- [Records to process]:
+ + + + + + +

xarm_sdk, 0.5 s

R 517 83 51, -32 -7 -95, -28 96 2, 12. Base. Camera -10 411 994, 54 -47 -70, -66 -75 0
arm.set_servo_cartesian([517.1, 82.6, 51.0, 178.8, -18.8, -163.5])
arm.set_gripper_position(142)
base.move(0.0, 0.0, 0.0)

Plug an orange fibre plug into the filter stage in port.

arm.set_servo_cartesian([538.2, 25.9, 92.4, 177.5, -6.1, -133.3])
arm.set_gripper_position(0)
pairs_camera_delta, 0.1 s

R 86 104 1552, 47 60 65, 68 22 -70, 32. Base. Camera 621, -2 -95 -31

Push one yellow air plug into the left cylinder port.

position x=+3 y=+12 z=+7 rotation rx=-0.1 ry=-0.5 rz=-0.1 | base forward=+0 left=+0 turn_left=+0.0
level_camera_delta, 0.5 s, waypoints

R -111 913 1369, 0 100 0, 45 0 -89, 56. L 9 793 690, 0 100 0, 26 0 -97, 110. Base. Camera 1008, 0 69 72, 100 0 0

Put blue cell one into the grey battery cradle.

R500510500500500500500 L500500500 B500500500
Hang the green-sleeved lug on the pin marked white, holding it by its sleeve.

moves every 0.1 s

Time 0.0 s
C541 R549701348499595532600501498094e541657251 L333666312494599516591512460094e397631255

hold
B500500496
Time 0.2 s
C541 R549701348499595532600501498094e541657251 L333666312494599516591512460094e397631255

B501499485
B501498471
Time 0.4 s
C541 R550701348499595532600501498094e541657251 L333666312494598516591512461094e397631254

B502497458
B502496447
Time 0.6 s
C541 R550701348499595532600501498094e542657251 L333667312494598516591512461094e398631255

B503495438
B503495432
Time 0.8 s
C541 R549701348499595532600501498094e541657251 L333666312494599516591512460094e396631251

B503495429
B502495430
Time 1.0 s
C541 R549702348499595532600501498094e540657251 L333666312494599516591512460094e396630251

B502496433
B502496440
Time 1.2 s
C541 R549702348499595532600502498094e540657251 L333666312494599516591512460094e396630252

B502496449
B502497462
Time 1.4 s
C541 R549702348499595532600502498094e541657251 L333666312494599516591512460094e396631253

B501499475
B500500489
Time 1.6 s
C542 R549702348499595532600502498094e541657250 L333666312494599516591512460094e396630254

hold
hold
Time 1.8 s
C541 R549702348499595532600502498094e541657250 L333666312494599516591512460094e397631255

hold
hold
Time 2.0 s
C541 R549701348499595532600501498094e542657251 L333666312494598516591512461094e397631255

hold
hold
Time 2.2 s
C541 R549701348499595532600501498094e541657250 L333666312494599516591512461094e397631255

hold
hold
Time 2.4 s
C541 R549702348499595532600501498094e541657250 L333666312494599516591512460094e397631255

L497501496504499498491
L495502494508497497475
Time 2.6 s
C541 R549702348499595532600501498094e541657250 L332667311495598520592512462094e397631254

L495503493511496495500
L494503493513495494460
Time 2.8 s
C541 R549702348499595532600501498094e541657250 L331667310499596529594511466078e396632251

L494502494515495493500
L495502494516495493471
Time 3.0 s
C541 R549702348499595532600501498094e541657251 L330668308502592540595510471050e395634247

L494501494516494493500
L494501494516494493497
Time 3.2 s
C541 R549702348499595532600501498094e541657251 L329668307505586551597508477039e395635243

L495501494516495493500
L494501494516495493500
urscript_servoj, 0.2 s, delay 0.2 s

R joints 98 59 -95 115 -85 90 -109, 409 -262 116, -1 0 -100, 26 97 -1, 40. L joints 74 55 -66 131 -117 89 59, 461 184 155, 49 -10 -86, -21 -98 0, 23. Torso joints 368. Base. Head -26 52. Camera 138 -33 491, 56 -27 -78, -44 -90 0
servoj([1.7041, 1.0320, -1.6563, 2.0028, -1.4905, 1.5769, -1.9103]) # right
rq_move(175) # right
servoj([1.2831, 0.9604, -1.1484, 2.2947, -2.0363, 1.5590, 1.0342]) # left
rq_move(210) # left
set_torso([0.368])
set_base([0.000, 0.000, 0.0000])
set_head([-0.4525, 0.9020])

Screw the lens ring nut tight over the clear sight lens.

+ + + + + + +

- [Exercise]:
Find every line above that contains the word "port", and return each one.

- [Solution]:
Plug an orange fibre plug into the filter stage in port.
Push one yellow air plug into the left cylinder port.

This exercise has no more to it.